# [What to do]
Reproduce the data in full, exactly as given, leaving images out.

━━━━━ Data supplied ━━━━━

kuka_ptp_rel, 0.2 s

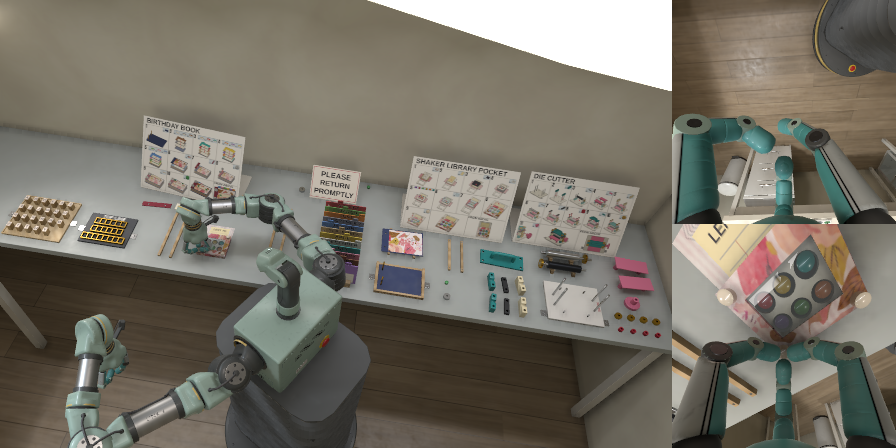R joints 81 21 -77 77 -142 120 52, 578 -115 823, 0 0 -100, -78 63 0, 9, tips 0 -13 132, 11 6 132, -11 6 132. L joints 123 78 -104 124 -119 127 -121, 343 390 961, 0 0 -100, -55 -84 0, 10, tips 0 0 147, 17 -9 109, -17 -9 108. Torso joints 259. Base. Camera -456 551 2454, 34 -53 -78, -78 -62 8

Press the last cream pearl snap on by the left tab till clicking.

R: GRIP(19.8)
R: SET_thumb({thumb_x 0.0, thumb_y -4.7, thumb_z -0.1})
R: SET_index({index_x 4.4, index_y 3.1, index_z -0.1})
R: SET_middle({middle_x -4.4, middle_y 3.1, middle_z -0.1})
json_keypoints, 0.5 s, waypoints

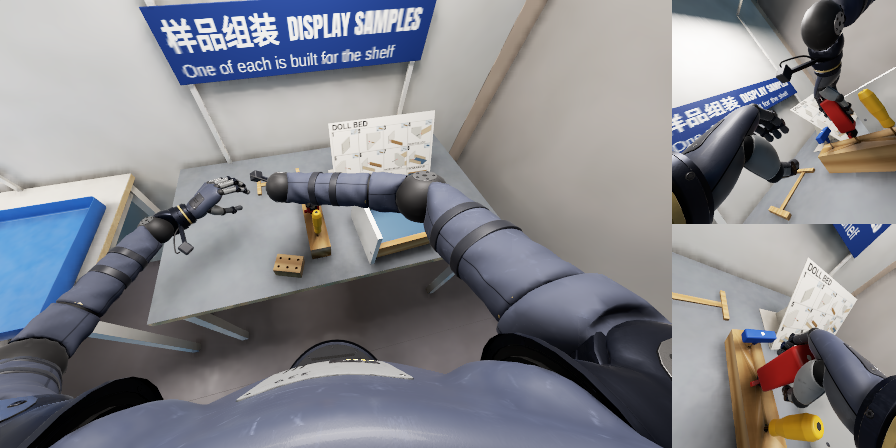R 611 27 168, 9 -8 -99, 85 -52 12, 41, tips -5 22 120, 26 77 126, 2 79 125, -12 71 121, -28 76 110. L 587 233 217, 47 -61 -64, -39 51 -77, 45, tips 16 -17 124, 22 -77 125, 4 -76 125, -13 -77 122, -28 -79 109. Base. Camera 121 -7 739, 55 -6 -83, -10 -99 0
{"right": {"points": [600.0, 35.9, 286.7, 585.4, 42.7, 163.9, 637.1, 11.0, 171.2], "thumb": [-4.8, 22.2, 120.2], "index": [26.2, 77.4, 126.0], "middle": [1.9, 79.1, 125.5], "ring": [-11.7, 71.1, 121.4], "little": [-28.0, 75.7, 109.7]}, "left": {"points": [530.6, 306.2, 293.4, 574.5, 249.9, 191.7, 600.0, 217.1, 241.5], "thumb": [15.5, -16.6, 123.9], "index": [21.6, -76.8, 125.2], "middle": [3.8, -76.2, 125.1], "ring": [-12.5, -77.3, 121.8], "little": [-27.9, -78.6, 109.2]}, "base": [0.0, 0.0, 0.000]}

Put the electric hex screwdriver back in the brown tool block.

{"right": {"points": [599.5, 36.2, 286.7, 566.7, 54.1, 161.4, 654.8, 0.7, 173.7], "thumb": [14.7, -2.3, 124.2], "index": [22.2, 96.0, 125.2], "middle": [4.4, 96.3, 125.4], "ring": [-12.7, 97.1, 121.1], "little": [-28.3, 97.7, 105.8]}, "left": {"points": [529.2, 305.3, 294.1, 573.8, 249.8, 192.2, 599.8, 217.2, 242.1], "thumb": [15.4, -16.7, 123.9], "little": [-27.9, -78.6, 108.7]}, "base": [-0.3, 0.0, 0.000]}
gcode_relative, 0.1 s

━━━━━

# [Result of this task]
kuka_ptp_rel, 0.2 s

R joints 81 21 -77 77 -142 120 52, 578 -115 823, 0 0 -100, -78 63 0, 9, tips 0 -13 132, 11 6 132, -11 6 132. L joints 123 78 -104 124 -119 127 -121, 343 390 961, 0 0 -100, -55 -84 0, 10, tips 0 0 147, 17 -9 109, -17 -9 108. Torso joints 259. Base. Camera -456 551 2454, 34 -53 -78, -78 -62 8

Press the last cream pearl snap on by the left tab till clicking.

R: GRIP(19.8)
R: SET_thumb({thumb_x 0.0, thumb_y -4.7, thumb_z -0.1})
R: SET_index({index_x 4.4, index_y 3.1, index_z -0.1})
R: SET_middle({middle_x -4.4, middle_y 3.1, middle_z -0.1})
json_keypoints, 0.5 s, waypoints

R 611 27 168, 9 -8 -99, 85 -52 12, 41, tips -5 22 120, 26 77 126, 2 79 125, -12 71 121, -28 76 110. L 587 233 217, 47 -61 -64, -39 51 -77, 45, tips 16 -17 124, 22 -77 125, 4 -76 125, -13 -77 122, -28 -79 109. Base. Camera 121 -7 739, 55 -6 -83, -10 -99 0
{"right": {"points": [600.0, 35.9, 286.7, 585.4, 42.7, 163.9, 637.1, 11.0, 171.2], "thumb": [-4.8, 22.2, 120.2], "index": [26.2, 77.4, 126.0], "middle": [1.9, 79.1, 125.5], "ring": [-11.7, 71.1, 121.4], "little": [-28.0, 75.7, 109.7]}, "left": {"points": [530.6, 306.2, 293.4, 574.5, 249.9, 191.7, 600.0, 217.1, 241.5], "thumb": [15.5, -16.6, 123.9], "index": [21.6, -76.8, 125.2], "middle": [3.8, -76.2, 125.1], "ring": [-12.5, -77.3, 121.8], "little": [-27.9, -78.6, 109.2]}, "base": [0.0, 0.0, 0.000]}

Put the electric hex screwdriver back in the brown tool block.

{"right": {"points": [599.5, 36.2, 286.7, 566.7, 54.1, 161.4, 654.8, 0.7, 173.7], "thumb": [14.7, -2.3, 124.2], "index": [22.2, 96.0, 125.2], "middle": [4.4, 96.3, 125.4], "ring": [-12.7, 97.1, 121.1], "little": [-28.3, 97.7, 105.8]}, "left": {"points": [529.2, 305.3, 294.1, 573.8, 249.8, 192.2, 599.8, 217.2, 242.1], "thumb": [15.4, -16.7, 123.9], "little": [-27.9, -78.6, 108.7]}, "base": [-0.3, 0.0, 0.000]}
gcode_relative, 0.1 s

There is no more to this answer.